Toujours dans l’attente

« L’ARTM collabore étroitement avec le ministère des Transports et de la Mobilité durable afin d’évaluer la meilleure façon de mettre en place des solutions de mobilité complémentaires et abordables au réseau de transport collectif et les navettes s’inscrivent dans cette démarche. Le projet pilote permet de recueillir et d’analyser un maximum de données, en vue de prendre la décision la plus éclairée pour l’avenir, mais nous ne pouvons nous prononcer pour l’instant sur la suite. » Un bilan sera produit à l’automne, ajoute l’ARTM. 

Pour M. Tanguay, « On travaille très fort à pérenniser notre service. Cela permettrait de minimiser les coûts et d’avoir une vision à plus long terme qu’une année ».

Les travaux routiers liés au tunnel Louis-Hyppolyte-La Fontaine ont favorisé l’intérêt pour les navettes en y associant les réseaux de transport en commun et les modes de transport actif.  

Plébiscite  

Le journal a fait la traversée de Boucherville en direction du Vieux-Port de Montréal en septembre, lors d’une belle journée d’été. Les passagers au rendez-vous ont embarqué avec le sourire, vélo ou trottinette à la main, avant de s’asseoir en cabine ou de profiter de l’air marin sur le pont arrière du bateau. 

« Je travaille au Vieux-Port. La navette m’y amène directement. L’avantage que j’y trouve, c’est que je n’ai pas à affronter la circulation. C’est plus reposant, on peut lire, relaxer. Si l’on prolonge ce service plus longtemps, je serai le premier à continuer à la prendre », exprime Gilles, un citoyen de Boucherville travaillant à Montréal. Julie, elle, habite à Varennes. « Je prends la navette fluviale deux fois par semaine pour mes jours de travail en présentiel. Les avantages que j’y trouve, c’est la tranquillité, la beauté des paysages. J’ai commencé à la prendre pendant la pandémie et je n’ai pas arrêté depuis trois ans. »
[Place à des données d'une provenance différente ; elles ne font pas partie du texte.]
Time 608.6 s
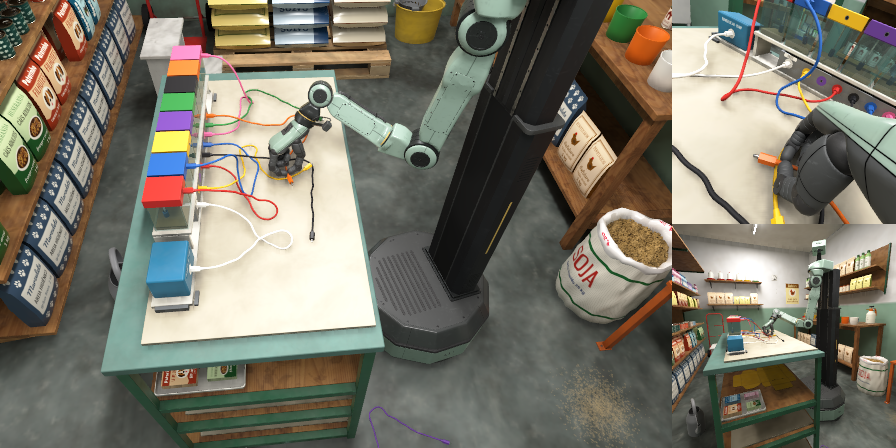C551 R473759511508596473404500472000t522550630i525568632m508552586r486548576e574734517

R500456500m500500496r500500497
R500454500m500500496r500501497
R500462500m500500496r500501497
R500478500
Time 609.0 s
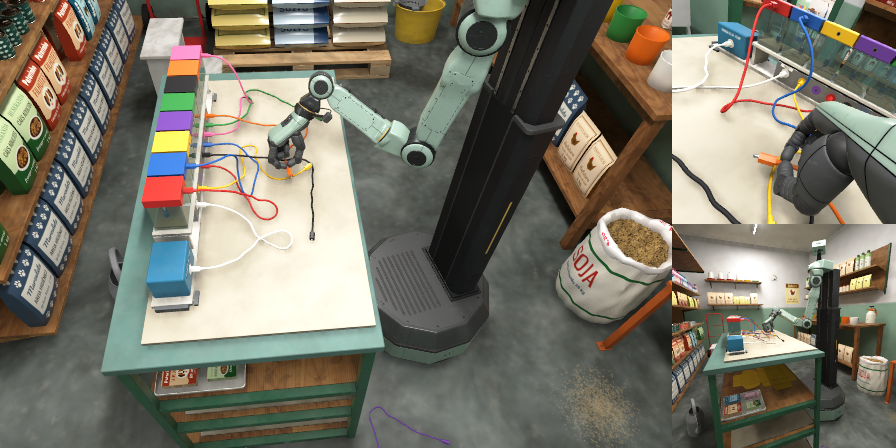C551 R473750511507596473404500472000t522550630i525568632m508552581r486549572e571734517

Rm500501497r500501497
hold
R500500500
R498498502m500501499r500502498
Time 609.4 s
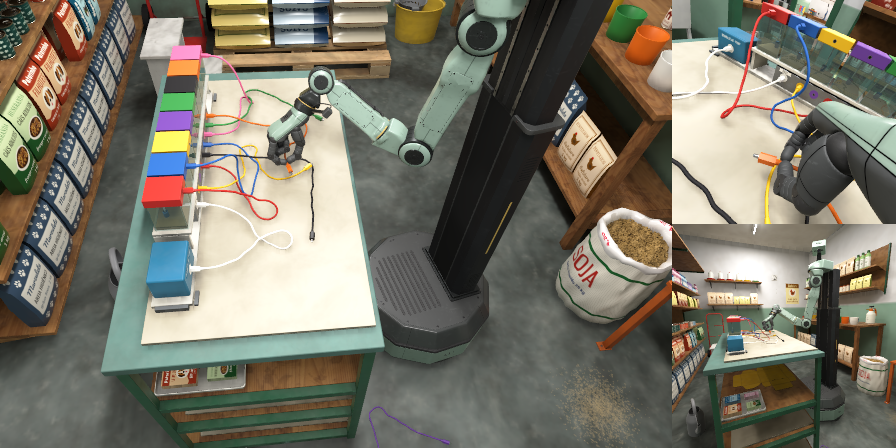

Raphaël prend la navette pour se rendre au travail aussi. « J’habite Boucherville, ce qui me permet de venir prendre le traversier en trottinette électrique. Elles sont interdites dans le métro et dans les bus. Avec ma carte OPUS, c’est super pratique pour payer le trajet. Si le service continue, je serai le premier à être là tous les jours. » 

Pour M. Tanguay, c’est une évidence. « Le fleuve est un chemin qui marche, pas un obstacle. »

Navark 

Lors de notre passage, le capitaine Colin Caroit, de la navette XL5, était à la barre du bateau, duquel il a aidé à la construction.

« Cela fait plus de 20 ans que je travaille avec Navark. J’étais étudiant en ébénisterie. À la fin de mes études, j’ai intégré Navark. J’ai participé à la construction de ce bateau. La timonerie du XL5, c’est moi qui en ai dessiné les plans. » Il vogue désormais sur un fleuve qu’il connaît par coeur. « C’est l’une des voies navigables les plus difficiles au monde. » Le capitaine ne jetterait pour rien au monde sa casquette. « On ne travaille pas ici si l’on n’aime pas le monde. Des passagers qui ont d’ailleurs toujours le sourire, car lorsqu’ils viennent à bord, ils ont fait ce choix et ils n’ont jamais de surprise. »

L’entreprise familiale, qui a vu le jour il y a plus de 20 ans, est aujourd’hui le plus grand réseau de transport fluvial de la région montréalaise. Elle compte 135 employés et 18 capitaines. Outre leur travail de navigation, les employés de Navark aident la SIMEC (Organisme d’intervention maritime canadien agréé) en prélevant des échantillonnages dans le Saint-Laurent et en contrôlant les déversements pétroliers. 

En attendant la fin de la saison, les passagers de la navette continuent de passer sous les ponts embouteillés.